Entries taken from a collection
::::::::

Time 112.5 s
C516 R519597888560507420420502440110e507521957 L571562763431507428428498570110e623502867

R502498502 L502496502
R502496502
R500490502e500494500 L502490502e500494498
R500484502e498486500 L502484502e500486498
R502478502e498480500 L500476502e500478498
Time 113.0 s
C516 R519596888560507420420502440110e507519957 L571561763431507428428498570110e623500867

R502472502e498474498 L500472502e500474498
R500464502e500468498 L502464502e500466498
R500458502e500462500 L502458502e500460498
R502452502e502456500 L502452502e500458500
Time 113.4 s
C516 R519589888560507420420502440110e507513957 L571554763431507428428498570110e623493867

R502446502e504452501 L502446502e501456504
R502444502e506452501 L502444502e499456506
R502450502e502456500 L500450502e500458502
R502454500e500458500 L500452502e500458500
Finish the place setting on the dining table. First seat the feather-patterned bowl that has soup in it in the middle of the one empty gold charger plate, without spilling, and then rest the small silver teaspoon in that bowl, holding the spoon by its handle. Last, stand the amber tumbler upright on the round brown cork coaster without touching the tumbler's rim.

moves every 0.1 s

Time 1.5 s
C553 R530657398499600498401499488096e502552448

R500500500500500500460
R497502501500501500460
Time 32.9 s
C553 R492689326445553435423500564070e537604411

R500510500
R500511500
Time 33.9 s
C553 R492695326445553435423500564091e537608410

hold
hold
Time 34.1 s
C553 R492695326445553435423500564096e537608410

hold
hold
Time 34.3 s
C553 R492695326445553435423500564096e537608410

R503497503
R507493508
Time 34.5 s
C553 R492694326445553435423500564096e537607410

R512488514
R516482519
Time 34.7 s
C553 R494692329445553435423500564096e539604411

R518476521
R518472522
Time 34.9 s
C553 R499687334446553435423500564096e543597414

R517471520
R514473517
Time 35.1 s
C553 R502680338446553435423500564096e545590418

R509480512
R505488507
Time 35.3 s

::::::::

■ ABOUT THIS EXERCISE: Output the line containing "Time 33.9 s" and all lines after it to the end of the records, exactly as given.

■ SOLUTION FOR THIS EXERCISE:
Time 33.9 s
C553 R492695326445553435423500564091e537608410

hold
hold
Time 34.1 s
C553 R492695326445553435423500564096e537608410

hold
hold
Time 34.3 s
C553 R492695326445553435423500564096e537608410

R503497503
R507493508
Time 34.5 s
C553 R492694326445553435423500564096e537607410

R512488514
R516482519
Time 34.7 s
C553 R494692329445553435423500564096e539604411

R518476521
R518472522
Time 34.9 s
C553 R499687334446553435423500564096e543597414

R517471520
R514473517
Time 35.1 s
C553 R502680338446553435423500564096e545590418

R509480512
R505488507
Time 35.3 s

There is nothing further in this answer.